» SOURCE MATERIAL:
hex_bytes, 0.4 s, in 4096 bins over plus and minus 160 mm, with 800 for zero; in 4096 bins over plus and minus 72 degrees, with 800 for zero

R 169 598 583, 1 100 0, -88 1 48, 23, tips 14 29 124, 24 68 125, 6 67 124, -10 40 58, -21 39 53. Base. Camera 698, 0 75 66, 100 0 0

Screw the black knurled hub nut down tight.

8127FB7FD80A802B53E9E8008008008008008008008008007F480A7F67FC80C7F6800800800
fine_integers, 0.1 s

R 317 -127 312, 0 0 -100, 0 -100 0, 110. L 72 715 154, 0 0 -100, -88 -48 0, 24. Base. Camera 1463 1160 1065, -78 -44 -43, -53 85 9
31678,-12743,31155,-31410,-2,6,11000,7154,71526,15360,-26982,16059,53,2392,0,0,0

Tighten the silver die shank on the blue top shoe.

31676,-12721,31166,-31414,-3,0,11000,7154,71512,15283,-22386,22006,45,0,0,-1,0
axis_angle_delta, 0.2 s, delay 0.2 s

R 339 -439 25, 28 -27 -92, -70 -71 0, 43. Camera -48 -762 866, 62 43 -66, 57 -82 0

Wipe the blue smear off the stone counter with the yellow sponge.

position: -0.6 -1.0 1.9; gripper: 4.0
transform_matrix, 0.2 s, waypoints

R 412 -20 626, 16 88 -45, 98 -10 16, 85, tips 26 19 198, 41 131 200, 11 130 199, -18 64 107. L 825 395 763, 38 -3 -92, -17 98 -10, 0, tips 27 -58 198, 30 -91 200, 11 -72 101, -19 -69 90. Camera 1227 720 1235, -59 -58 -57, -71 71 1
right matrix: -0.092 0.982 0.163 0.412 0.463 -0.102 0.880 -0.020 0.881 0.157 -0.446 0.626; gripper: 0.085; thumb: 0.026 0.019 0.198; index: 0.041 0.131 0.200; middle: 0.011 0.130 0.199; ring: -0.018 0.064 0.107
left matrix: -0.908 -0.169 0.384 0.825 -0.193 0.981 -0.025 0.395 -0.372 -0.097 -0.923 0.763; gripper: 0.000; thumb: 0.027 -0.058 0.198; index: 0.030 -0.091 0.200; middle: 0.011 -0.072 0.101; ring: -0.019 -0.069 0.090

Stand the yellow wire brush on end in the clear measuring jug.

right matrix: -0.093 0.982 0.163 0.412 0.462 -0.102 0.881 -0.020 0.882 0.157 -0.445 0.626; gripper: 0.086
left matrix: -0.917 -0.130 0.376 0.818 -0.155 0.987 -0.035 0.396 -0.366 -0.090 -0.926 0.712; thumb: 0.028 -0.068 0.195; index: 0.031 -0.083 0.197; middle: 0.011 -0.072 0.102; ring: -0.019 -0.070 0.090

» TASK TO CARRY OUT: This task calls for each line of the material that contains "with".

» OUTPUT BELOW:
hex_bytes, 0.4 s, in 4096 bins over plus and minus 160 mm, with 800 for zero; in 4096 bins over plus and minus 72 degrees, with 800 for zero
Wipe the blue smear off the stone counter with the yellow sponge.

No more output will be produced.